In 1906, Isabella gave birth to a daughter, whom she named after her mother, Martha. Patty enjoyed her role as grandmother and two years later, a grandson was added to the family, named Robert. When Isabella and her family moved to New Mexico in 1910, Patty went out and stayed in tents with them, giving lessons to her grandchildren since there was no school nearby. She also took several trips to Europe and was even stranded in Germany when World War One began in 1914, though she made it safely back to the states. Isabella built a small house for her mother at her Burro Mountain Homestead near Tyrone, New Mexico, and another in Santa Barbara. In the last years of her life, Patty suffered from pleurisy, nerves, and digestive problems and often complained that no one took her troubles seriously. She died in the early morning hours of July 18, 1923, far from Boone, in the mountains of New Mexico. She requested that her body be cremated and her ashes buried with Tilden in the family graveyard. Patty’s death hit her “owny mommy” very hard, but Theodore Roosevelt’s sister, Corinne R. Robinson wrote to comfort her, “Oh! How she loved Boone, & the room she had as a child, & all of its memories. No one could love as Patty loved, or do for those she loved as Patty did.
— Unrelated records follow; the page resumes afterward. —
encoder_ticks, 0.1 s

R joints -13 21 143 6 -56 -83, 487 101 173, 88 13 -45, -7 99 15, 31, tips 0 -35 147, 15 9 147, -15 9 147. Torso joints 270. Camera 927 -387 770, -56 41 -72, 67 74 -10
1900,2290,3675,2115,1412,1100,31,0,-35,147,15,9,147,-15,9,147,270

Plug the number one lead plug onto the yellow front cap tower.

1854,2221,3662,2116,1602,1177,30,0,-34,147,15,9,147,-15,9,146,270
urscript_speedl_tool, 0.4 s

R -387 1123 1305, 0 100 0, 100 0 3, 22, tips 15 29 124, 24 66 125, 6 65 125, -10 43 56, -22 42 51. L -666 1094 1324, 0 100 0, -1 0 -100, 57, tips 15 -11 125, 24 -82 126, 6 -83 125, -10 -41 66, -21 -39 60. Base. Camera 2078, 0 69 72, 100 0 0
I feel starved when I think of trying to do without her love, which she gave me so generously & freely.”9


1 Patty Flandrau to Julia Dinsmore, 29 December 1872.
2 Charles Flandrau to Patty Flandrau, 1 February 1878.
3 Charles Flandrau to Patty Flandrau, 8 March 1879.
4 Ibid.
5 Quoted in Joseph P. Lash, Love, Eleanor: Eleanor Roosevelt and Her Friends (Garden City, NY: Doubleday & Company, Inc., 1982), 52.
6 Patty F. Selmes to Rebecca B. Flandrau, 6 August 1895.
7 Isabella S. Ferguson to Mary Selmes, 14 August 1923.
8 Martha F. Selmes to Julia Dinsmore, 13 July 1905.
9 Corinne R. Robinson to Julia Dinsmore, 19 July 1923.